A New Catalyst to Consider

OZMOSI’s data team uncovered a new catalyst during our analysis of conventional catalysts. The impact of a clinical trial start – and how performance predictions can be applied from it for short-term investments – was discovered during the process of developing another catalyst prediction model related to the outcomes of clinical trials, described in item two above.

Clinical Trial Starts – In many cases, the scan across the clinical trial period for relative stock performance peaks found that these peaks often occurred very early in the clinical trial period, typically within the first 28 days, but most often within the first 17 days. After further analysis, our team at OZMOSI determined that this phenomenon was quite predictable and that the timing was much easier to predict than the timing for reported outcomes. Just like our predictions for the relative stock price impact of trial completions, our predictions of “outperform” and “underperform” for clinical trial starts have been more than 70% accurate for each of the last 10 years in back-testing.

How We Use Data to Address the Clinical Trial Start Catalyst Events

Our data is refreshed daily with new clinical trials – as well as updates to ongoing trials – and then processed to provide a clean version of the data elements described above and many more. Once processed, this data can be aggregated at the company level to provide a clear picture of every pharmaceutical company’s development pipeline.

For every clinical trial, we provide the original data as it exists in the clinical trial registry, as well as the additional processed data elements and model predictions. The process captures and stores not only every clinical trial but also every version of that trial. With an average of ten versions for each clinical trial, this data is ideal for developing any number of machine-learning approaches for outcome prediction. The potential use cases for this data in modeling, prediction, and data reporting are boundless.

Introducing RSPTS – Relative Stock Performance of Trial Starts

For our trial start catalyst predictions, our data contains roughly a half dozen new trial announcements every day with a company-based prediction of relative stock performance based on the trial start and a confidence interval for that prediction. Our predictions model is trained using a subset of data from our database in combination with company stock information.

A Grid Search meta-estimator from the Scikit-Learn library simulates all possible parameters in search of the best approach for our Random Forest Classifier model. Our models are updated regularly and cataloged to maintain a point-in-time reference. In general, the importance of features remains stable across models. In order of importance from greatest to least, the data elements with the highest relevance to the model are the length of the clinical trial, the company conducting the trial, disease area, phase, and company stock price trend the week prior to trial start.

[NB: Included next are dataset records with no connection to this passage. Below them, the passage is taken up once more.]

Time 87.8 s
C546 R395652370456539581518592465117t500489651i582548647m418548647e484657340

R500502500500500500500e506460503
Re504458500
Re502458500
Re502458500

Chart of Company Performance Predictions Based on Clinical Trial Start Predictions as a catalyst event

Typically, most of these predictions trend towards “outperforming” the market, and this outperformance has been the primary focus of our research to date. However, there are opportunities to explore underperformance predictions when used alone or in combination with other models.

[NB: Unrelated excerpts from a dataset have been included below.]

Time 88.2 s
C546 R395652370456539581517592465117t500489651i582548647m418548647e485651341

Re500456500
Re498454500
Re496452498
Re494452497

For pharma and biotech companies, particularly smaller ones, the bulk of their earnings reports are focused on the clinical progression of their potential products. Depending on the number of products they have in development and other factors related to the disease areas of their products, these clinical outcomes can have a significant short- to medium-term impact on their stock price.

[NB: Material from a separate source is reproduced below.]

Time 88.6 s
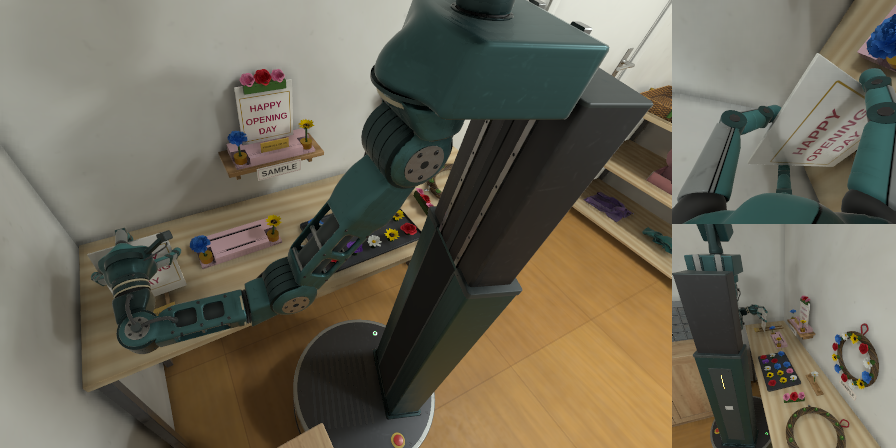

While there is certainly a good deal of noise and external influences on stock prices for pharmaceutical and biotech companies, there are also several clear and predictable catalyst events that occur with reliable frequency when applying the appropriate alternative data for this marketplace. Using RSPTS and OZMOSI’s next-generation data and analytics capabilities, our clients can identify and proactively prepare for catalyst events, giving them insight and an advantage when developing budget forecasts, building out pipelines, and expanding portfolios that will outperform the pharmaceutical and biotech markets.